Per il momento, l’unica regione ad aver varato una legge in materia è la Toscana. I consigli regionali di Umbria, Veneto e Sicilia stanno discutendo i disegni di legge; la giunta del Piemonte, come detto, ha varato ieri il suo testo. Altre amministrazioni di centrosinistra (Emilia Romagna, Lazio, Marche) oltre a Lombardia e Friuli Venezia Giulia stanno per presentare i provvedimenti. La provincia autonoma di Bolzano ha delegato la materia alla giunta. Il resto d’Italia attende lo sblocco del decreto legge.

L’iter. Le regioni recepiscono i cardini della proposta del premier: aumento del 20% di superficie o cubatura per gli immobili non condominiali, abbattimento e ricostruzione con “premio” del 35% di volumetria nel rispetto di rigorosi standard di risparmio energetico. Ogni parlamentino regionale può imporre limiti o decidere deroghe. Le leggi regionali dovranno essere approvate entro la fine di luglio. E da agosto sarà possibile mettere a frutto il piano casa.

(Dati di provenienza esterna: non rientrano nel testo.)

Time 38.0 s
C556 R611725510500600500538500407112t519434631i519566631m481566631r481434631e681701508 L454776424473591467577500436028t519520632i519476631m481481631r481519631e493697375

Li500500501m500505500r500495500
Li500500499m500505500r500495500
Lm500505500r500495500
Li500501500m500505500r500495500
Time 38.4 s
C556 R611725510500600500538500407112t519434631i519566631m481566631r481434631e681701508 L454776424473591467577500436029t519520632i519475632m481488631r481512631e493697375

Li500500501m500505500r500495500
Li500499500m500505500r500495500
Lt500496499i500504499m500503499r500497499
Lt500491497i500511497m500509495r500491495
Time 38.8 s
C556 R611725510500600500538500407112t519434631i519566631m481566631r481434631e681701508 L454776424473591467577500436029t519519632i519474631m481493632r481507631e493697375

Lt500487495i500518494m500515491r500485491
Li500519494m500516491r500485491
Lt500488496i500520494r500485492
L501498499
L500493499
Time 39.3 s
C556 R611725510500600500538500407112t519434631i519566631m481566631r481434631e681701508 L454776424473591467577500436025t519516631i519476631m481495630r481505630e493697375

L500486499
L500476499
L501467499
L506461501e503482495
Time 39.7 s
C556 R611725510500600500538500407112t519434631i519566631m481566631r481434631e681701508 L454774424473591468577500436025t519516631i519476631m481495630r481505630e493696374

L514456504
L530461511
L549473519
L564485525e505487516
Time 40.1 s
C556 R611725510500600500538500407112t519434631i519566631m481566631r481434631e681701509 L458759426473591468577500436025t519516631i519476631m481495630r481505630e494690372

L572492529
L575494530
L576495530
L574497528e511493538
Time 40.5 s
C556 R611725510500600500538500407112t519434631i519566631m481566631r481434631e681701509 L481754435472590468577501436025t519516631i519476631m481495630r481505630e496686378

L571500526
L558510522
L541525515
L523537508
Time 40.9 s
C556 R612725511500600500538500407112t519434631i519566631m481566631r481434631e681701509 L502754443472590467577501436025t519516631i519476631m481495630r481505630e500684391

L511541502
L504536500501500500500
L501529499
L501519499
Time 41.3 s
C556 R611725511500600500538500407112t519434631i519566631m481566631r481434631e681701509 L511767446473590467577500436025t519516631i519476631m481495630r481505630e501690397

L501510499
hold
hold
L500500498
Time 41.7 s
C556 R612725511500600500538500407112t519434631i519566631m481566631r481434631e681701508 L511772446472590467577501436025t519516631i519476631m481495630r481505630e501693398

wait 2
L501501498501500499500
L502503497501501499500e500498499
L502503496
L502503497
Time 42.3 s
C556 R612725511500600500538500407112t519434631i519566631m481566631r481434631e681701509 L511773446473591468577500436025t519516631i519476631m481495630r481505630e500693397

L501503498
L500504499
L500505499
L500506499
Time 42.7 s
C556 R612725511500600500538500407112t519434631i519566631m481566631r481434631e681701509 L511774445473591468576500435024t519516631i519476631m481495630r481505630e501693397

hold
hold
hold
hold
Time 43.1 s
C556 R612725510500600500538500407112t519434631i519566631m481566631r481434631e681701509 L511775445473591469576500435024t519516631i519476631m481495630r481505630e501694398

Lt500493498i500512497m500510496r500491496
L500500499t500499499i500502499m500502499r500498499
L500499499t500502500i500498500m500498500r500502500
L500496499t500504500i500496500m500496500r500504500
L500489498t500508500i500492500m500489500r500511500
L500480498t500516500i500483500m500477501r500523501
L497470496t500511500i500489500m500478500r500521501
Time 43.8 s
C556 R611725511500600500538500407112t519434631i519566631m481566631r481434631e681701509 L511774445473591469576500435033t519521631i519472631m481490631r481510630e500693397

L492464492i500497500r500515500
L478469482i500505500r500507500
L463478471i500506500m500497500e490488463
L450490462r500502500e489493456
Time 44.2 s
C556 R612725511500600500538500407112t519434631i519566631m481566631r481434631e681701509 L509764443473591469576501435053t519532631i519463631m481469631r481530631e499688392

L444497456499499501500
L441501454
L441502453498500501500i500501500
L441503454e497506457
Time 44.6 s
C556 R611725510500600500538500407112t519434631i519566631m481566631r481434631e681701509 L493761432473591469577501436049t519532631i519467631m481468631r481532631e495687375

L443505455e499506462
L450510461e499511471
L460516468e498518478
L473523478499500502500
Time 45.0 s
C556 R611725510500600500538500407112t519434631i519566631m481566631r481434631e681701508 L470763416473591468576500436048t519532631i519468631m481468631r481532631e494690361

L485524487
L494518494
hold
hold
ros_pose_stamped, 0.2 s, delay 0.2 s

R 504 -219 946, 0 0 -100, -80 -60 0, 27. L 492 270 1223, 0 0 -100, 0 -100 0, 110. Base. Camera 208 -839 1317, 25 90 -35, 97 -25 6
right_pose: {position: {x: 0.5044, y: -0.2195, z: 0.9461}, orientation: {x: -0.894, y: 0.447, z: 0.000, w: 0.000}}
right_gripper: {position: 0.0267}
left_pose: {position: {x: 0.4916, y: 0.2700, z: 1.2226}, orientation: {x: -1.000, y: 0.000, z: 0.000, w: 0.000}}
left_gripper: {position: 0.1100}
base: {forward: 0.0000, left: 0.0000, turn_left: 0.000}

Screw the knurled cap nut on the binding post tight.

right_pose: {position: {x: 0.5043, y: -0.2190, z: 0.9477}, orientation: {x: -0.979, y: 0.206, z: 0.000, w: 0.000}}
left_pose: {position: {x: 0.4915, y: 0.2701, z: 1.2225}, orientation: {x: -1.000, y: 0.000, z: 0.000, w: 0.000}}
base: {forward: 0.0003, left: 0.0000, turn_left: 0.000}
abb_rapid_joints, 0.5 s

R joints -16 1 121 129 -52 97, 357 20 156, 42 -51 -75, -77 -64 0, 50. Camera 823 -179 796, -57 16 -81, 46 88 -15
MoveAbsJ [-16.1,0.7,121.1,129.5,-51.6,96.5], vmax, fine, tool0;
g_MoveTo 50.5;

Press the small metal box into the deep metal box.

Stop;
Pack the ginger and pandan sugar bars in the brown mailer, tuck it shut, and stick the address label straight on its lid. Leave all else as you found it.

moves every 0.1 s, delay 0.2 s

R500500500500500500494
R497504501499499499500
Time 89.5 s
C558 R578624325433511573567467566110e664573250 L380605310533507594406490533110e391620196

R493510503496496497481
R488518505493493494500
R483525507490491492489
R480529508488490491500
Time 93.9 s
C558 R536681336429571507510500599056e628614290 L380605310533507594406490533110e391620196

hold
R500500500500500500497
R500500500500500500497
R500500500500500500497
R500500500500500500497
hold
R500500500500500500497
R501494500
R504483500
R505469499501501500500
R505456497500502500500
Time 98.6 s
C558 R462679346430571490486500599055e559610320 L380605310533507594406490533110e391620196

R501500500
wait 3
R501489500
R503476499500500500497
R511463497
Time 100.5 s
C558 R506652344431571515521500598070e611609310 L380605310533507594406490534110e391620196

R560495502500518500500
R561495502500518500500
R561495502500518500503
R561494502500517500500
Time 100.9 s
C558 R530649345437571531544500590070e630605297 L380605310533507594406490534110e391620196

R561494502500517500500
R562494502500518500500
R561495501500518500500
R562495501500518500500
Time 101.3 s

Il piano caso venne accolto positivamente, percepito dall’opinione pubblica  come un’opportunità capace di arginare gli effetti della crisi. Tra le voci contrarie c’erano solo quelle che esprimevano perplessità di carattere ambientalista, sottolineando i rischi di una cementificazione senza regole e la possibilità di degrado per aree in condizioni di precario equilibrio territoriale o paesaggistico. Spazzato il campo dagli equivoci e chiarito che il provvedimento non avrebbe mai potuto contemplare una sorta di cementificazione selvaggia, sarà il terremoto che la notte tra il 5 e il 6 aprile ha colpito l’Abruzzo a modificare la percezione della misura. La fragilità di edifici realizzati anche in epoca recente ha scoperchiato la pentola degli abusivismi e delle approssimazioni (risparmi sui materiali, scarso rispetto delle norme) e questo ha portato paura e insicurezza. La prima stesura del Piano Casa originario non prevedeva particolari obblighi di rispetto dei criteri antisismici. Così dopo il sisma, la bozza di decreto legge sul Piano casa ha inglobato importanti disposizioni per la sicurezza degli edifici pubblici e privati, come l’entrata in vigore delle Norme Tecniche al 30 giugno 2009 anziché al 30 giugno 2010, come previsto dal DL Milleproproghe 207/2008. Dopo l’ultima consultazione tra Governo e Regioni, conclusasi con un nulla di fatto, il Presidente del Consiglio, Silvio Berlusconi, ha detto che “il Piano Casa sarà realizzato attraverso le leggi regionali” (e viste le lungaggini, il Parlamento ha deciso di inserire l’anticipazione delle NTC nel DL 39/2009 per l’Abruzzo già approvato dal Senato e in attesa di essere esaminato dalla Camera).

Il Piano casa del Governo è stato lanciato originariamente nella manovra finanziaria dell’estate scorsa. Il cosiddetto Piano straordinario per l’edilizia residenziale pubblica, pensato per riammodernare il patrimonio immobiliare pubblico e finalizzato a dare un alloggio sociale alle famiglie disagiate, agli anziani, alle giovani coppie. Il Cipe – nella riunione dell’8 maggio – ha assegnato alla realizzazione del Piano straordinario un primo stanziamento per complessivi 350 milioni di euro. Di questi: 200 milioni di euro sono da ripartire tra le Regioni per l’edilizia popolare; gli altri 150 milioni sono destinati al sistema integrato di fondi immobiliari per l’incremento della dotazione degli alloggi sociali.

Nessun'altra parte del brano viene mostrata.